Dave Taht dave.taht at gmail.com
Thu Jun 9 10:01:26 EDT 2011

I'm going to make some notes against my original posting 'Some notes
on hacking on AQM's' here, because in less than a day, much progress
been made.

On Wed, Jun 8, 2011 at 6:12 AM, Dave Taht <dave.taht at gmail.com> wrote:
> So in addition to hacking on the switch, I've been poking into the behavior of multiple AQM systems in the kernel


> Some notes:
> There are as many philosophies to AQM as there are shapers and classifiers.
> None of the Linux shaper scripts in the field handle ipv6 traffic.

I've got some fixes for this in the 3 (soon to be 4) shapers I'm playing with.

According to the netfilter guys, DDR scheduling + HFSC is the new
'hotness', and I was supplied a script that uses it... (which I think
was noted in the previous thread, if it was private email, I'll

I have not (as yet) patched DDR support into the openwrt testbed.

> HTB is the most commonly used qdisc, handles it's bandwidth limits by packet
> drop
> and doesn't do ECN. It's usually used in conjunction with other qdiscs, too.
> An explanation of how diffserv (dsmark) and GRED are supposed to play ball
> together
> (starting here: http://www.opalsoft.net/qos/DS-27.htm) is so amazingly not
> opaque.
> SFB remains promising, but until I get a ported tc for it,
> I can't play with it much.

Next week iproute2-2.6.39 may be released, and I'll slam it into
openwrt, assuming it can be made to work with

> SFQ is the second most commonly used qdisc, but doesn't balance in ways ESFQ
> could.
> ESFQ really looked like a winner and I'm sorry it never made the mainline
> kernel.

ESFQ features were added to SFQ 4 years ago. Few use them, but they
are there. It's actually more flexible than ESFQ was. Core among them
is the ability to not match against flows but against distinct IP
addresses, which makes sense in this bittorrent-ed age.

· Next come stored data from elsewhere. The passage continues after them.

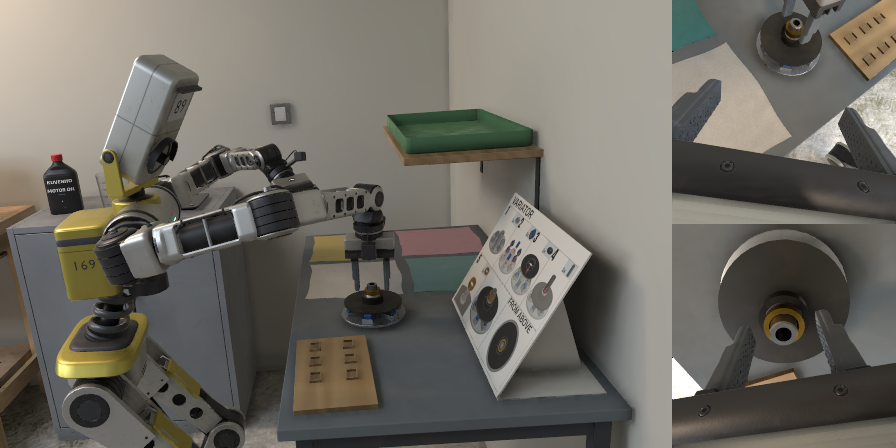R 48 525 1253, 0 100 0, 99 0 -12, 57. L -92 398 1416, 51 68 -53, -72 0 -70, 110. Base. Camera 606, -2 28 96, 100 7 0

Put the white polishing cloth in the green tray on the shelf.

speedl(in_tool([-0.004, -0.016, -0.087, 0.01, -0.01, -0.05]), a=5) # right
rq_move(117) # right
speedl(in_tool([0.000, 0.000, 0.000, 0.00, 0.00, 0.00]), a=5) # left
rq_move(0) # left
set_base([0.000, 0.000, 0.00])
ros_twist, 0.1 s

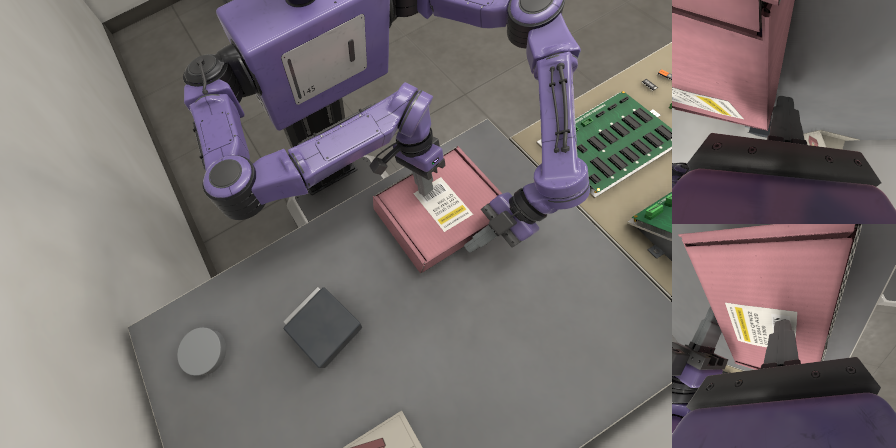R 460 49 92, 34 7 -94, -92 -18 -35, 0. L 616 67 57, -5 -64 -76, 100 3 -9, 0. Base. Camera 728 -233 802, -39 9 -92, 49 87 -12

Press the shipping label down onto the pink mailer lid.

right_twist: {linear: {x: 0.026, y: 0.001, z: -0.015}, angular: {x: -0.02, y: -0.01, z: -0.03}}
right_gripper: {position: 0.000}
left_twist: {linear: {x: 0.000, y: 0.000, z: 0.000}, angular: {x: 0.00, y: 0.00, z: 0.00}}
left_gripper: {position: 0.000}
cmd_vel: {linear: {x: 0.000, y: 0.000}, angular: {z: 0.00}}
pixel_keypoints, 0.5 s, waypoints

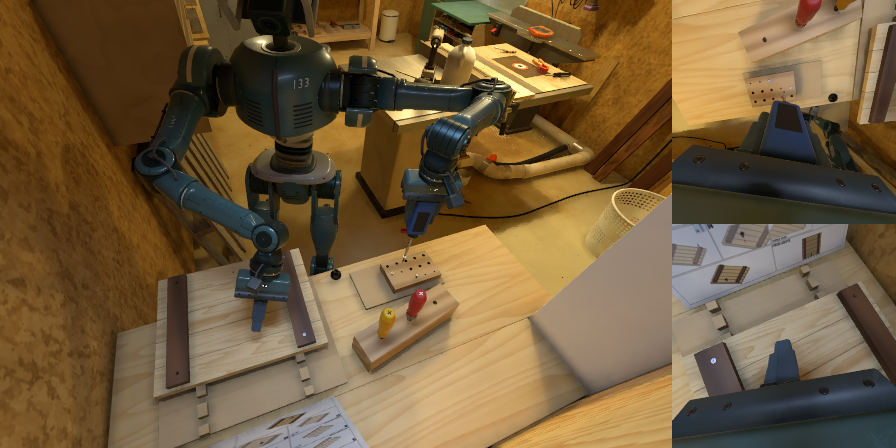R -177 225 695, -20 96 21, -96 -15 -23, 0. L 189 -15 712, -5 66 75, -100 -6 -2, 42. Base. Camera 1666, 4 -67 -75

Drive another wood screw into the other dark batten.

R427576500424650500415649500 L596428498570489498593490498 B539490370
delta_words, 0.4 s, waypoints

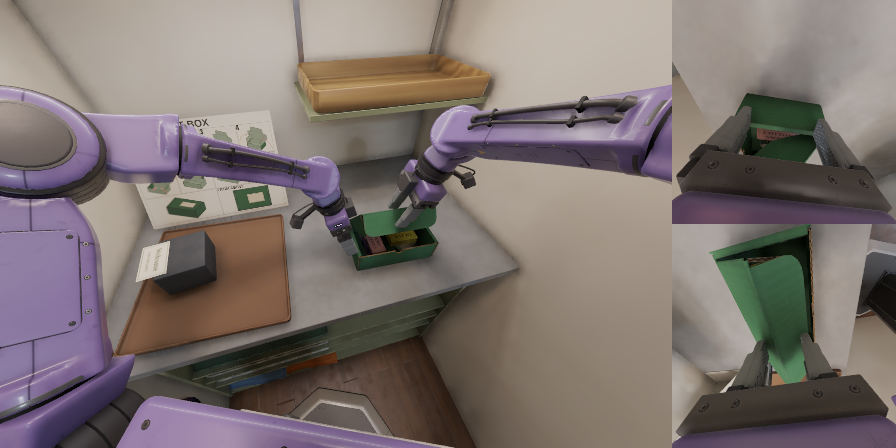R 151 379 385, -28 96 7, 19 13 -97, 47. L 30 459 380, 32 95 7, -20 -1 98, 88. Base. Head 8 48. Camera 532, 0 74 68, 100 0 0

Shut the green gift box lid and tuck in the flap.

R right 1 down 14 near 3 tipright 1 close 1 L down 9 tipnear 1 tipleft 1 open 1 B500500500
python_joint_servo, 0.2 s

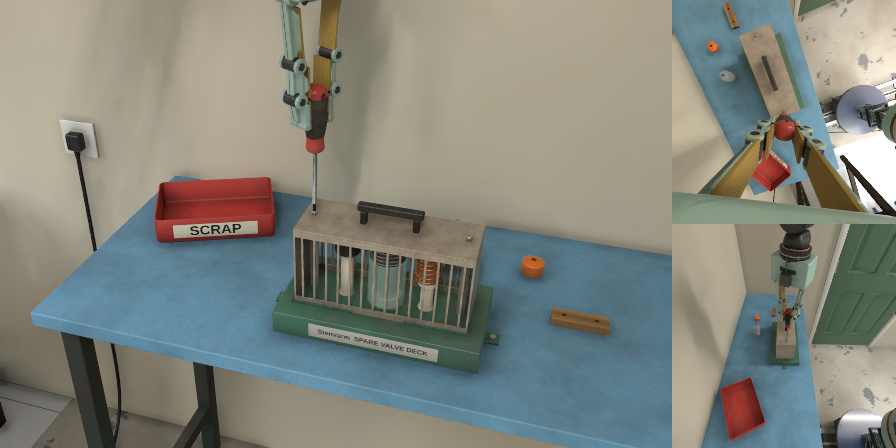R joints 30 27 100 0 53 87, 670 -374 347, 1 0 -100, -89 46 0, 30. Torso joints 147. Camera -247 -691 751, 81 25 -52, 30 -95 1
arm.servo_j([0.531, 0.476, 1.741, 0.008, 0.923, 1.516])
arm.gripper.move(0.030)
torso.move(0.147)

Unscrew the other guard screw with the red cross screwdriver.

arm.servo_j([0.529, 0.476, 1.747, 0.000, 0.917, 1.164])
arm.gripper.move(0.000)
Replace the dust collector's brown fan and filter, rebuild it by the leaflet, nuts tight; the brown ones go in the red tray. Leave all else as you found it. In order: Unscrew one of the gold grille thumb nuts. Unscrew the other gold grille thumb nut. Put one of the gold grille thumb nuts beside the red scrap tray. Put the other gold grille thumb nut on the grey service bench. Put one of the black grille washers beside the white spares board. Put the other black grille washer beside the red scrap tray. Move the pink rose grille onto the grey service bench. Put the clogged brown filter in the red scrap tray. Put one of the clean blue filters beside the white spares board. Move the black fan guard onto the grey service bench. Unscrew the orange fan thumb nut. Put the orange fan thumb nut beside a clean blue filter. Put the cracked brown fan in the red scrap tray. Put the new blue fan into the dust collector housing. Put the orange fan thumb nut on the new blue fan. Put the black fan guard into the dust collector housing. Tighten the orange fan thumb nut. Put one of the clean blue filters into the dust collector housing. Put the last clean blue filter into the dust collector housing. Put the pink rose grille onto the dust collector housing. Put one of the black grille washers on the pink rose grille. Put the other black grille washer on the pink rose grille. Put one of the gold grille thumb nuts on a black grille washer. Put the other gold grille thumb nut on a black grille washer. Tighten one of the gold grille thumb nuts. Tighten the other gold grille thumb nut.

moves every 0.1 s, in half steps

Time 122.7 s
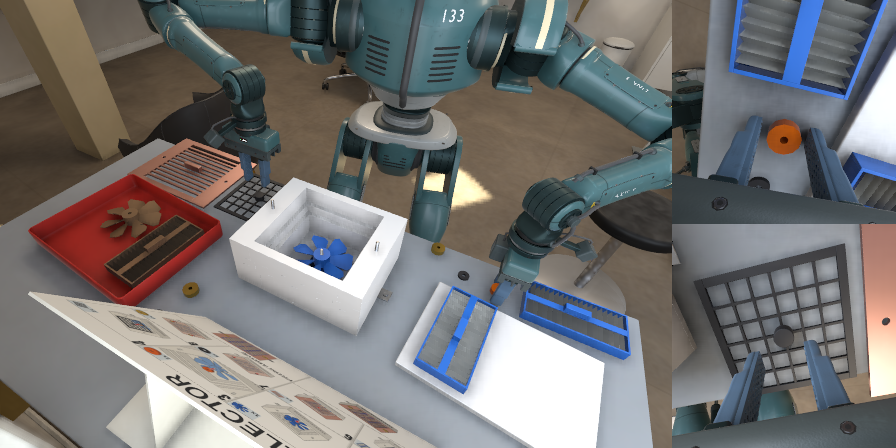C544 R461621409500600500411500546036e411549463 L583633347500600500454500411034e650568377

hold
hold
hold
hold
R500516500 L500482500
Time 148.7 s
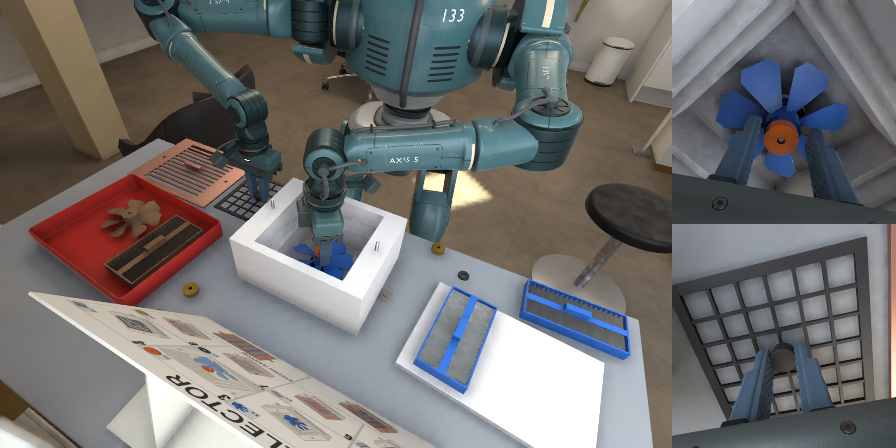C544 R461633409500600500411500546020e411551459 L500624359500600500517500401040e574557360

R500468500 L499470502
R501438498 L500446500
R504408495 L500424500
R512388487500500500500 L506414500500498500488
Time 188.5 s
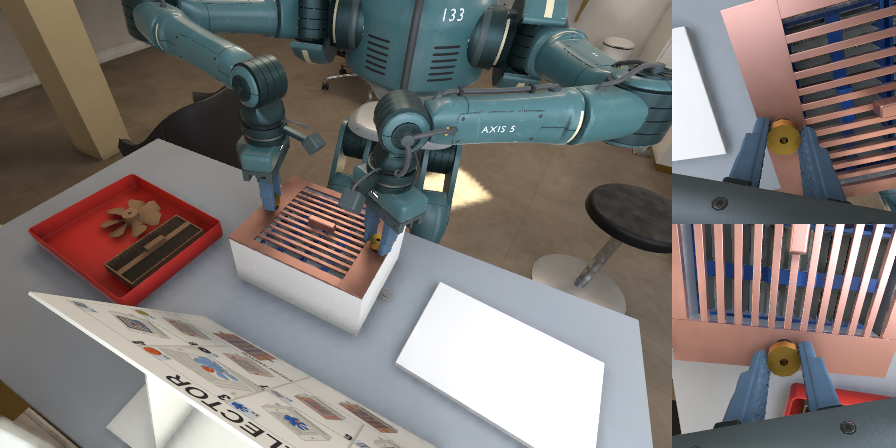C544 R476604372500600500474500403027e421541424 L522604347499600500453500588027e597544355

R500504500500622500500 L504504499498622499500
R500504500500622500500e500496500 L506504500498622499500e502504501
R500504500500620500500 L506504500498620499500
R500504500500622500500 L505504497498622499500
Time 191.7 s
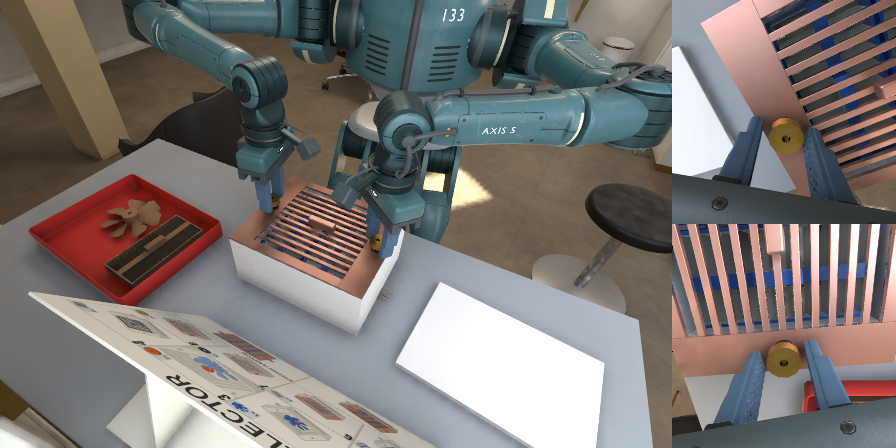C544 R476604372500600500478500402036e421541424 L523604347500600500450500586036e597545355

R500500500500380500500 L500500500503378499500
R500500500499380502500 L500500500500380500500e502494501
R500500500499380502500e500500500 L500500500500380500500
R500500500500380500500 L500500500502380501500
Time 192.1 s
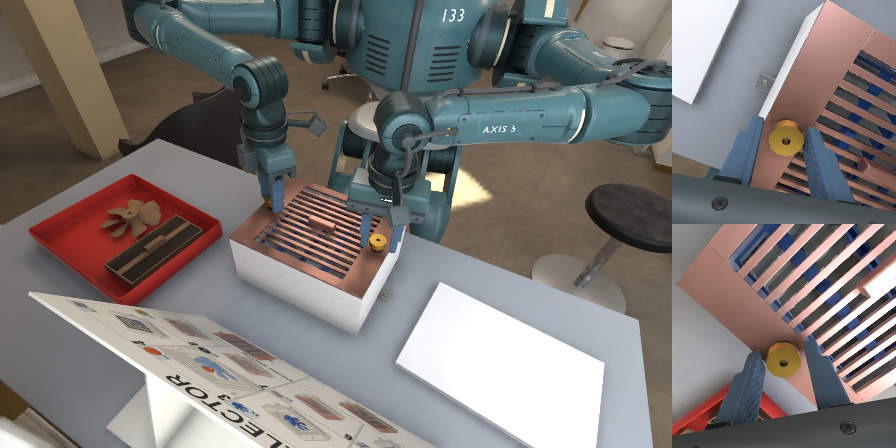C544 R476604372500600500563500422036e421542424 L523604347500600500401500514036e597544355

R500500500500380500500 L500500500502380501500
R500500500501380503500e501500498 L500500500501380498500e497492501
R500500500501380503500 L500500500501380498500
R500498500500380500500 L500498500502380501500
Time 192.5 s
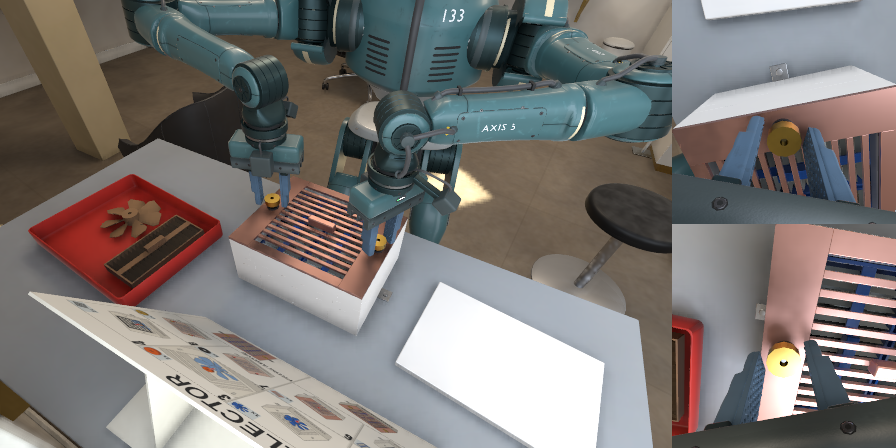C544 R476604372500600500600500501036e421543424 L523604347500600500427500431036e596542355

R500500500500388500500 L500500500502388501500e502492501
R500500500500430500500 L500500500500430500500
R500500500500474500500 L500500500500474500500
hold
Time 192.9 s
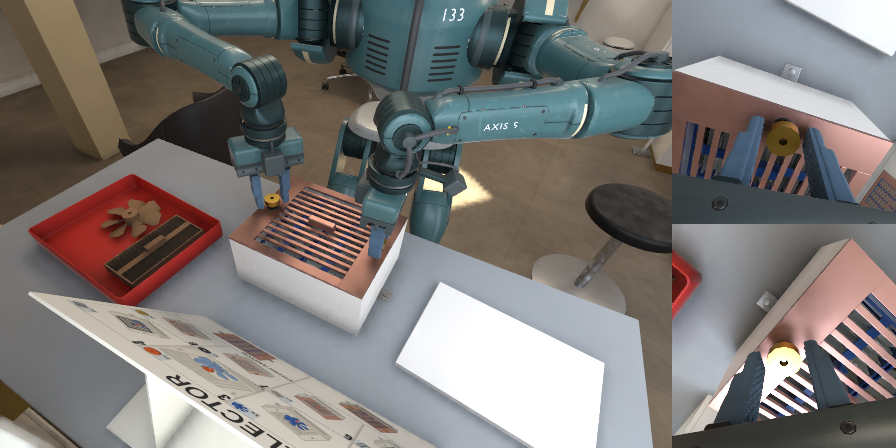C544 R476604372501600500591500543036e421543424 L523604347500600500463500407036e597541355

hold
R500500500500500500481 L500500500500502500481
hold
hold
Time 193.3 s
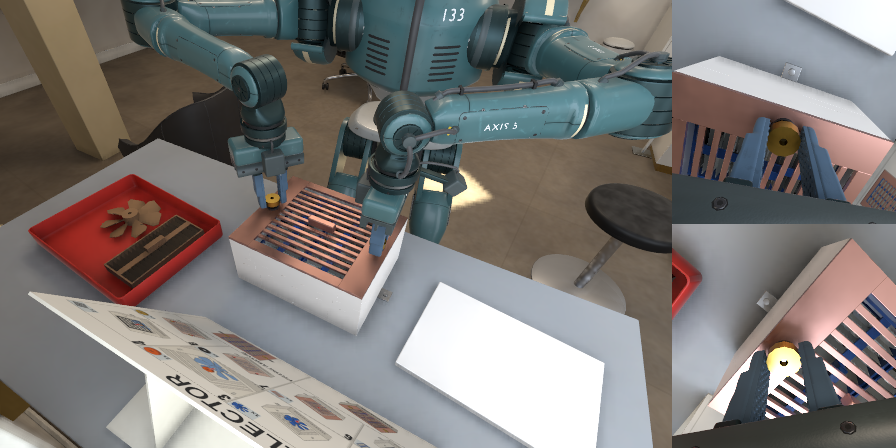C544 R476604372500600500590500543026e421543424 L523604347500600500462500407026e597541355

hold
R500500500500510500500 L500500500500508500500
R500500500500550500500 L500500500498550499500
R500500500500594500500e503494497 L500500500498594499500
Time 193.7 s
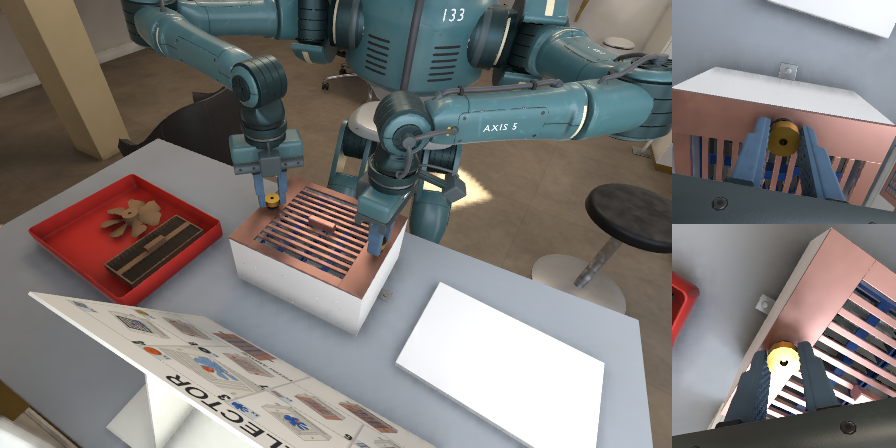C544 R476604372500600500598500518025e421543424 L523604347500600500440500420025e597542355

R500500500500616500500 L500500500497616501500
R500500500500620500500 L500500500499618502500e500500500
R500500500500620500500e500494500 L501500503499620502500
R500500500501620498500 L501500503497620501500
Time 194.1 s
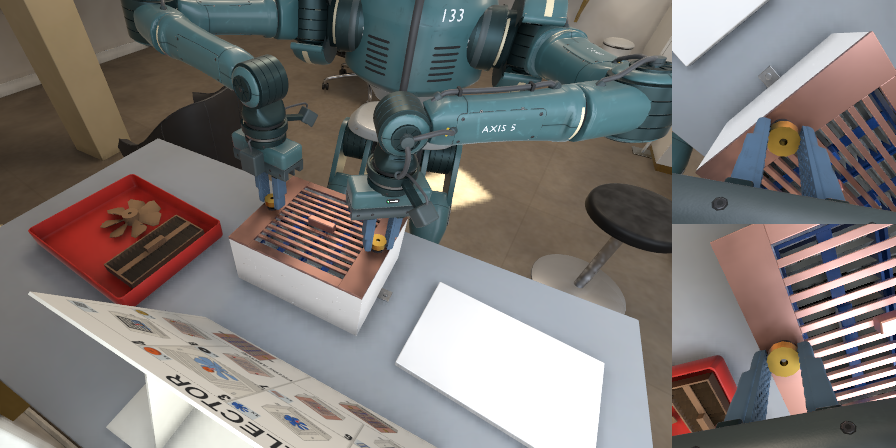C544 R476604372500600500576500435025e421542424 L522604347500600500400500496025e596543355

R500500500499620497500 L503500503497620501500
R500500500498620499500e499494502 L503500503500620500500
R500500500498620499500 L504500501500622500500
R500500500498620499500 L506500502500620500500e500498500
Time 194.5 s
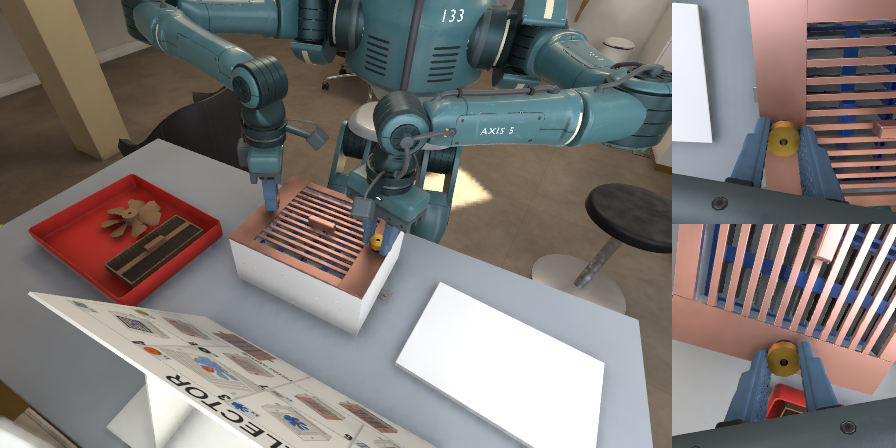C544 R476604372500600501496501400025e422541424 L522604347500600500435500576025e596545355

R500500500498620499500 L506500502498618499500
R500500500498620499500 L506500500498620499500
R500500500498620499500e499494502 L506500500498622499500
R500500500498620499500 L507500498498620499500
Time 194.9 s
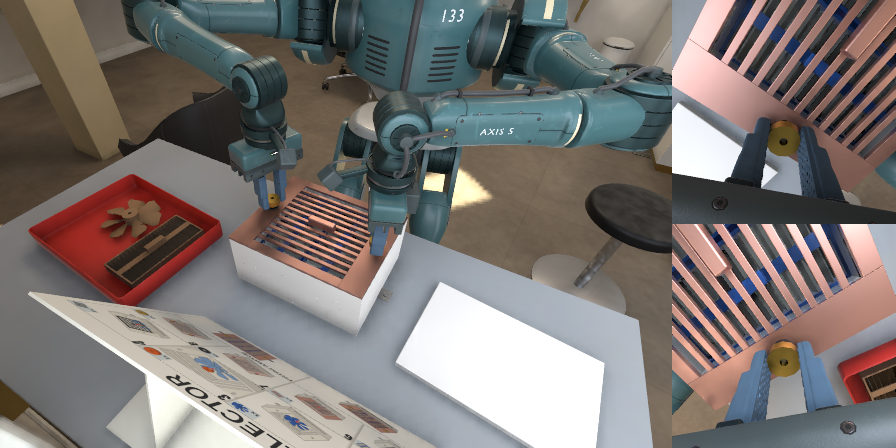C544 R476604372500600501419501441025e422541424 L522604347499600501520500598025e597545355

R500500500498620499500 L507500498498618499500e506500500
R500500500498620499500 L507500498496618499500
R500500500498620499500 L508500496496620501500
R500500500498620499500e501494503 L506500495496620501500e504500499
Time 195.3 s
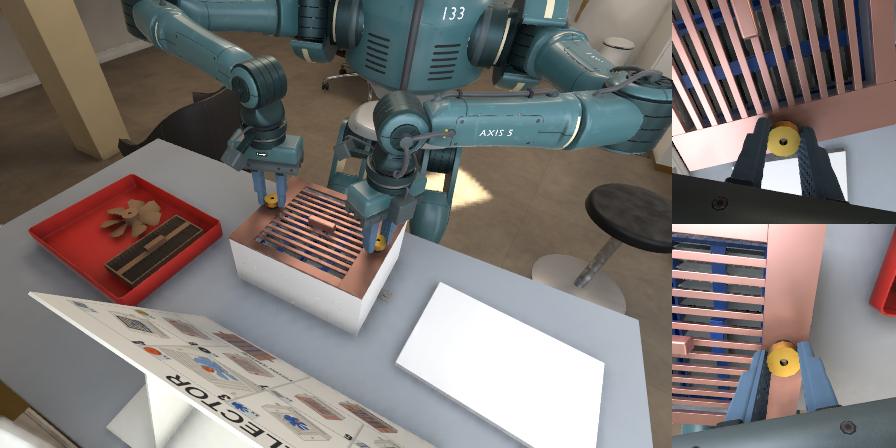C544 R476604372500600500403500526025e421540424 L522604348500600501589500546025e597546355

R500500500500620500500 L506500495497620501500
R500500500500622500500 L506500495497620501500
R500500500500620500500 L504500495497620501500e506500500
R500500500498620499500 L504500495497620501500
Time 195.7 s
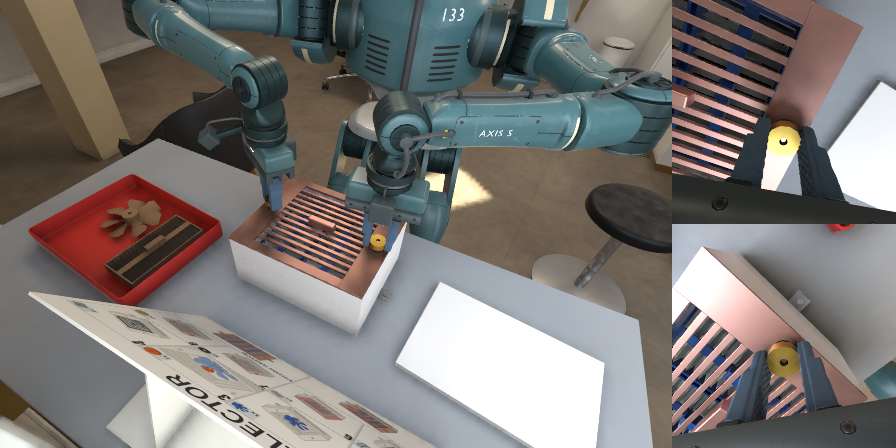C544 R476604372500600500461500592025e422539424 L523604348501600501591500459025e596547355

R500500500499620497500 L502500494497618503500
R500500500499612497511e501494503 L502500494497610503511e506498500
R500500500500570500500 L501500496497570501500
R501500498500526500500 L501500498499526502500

> HFSC is mind-bending as to what it tries to do.

It really seems that ECN support could be added generically for all
qdiscs that currently do packet drop. Creating a generic mark_or_drop
function is easy. The difficulties lie in adding 'marking' counters to
every qdisc and userspace.

The overall effacy of ECN when more widely deployed
remains an unknown, but given the heroic efforts given
packet delivery today across 3g/4g/wireless, providing
a postitive congestion signaling mechanism across those links seems
ever more important.

I've added an ipod, an ipad, and a windows 7 and windows vista box to
the list of machines I can test ECN with.

> Any form of fair queuing is useful for ethernet, but actually knowing the
> link rate and port on the switch per dest macaddr would help in load
> balancing streams.
> Fair queueing is very bad on wireless when packet aggregation is used.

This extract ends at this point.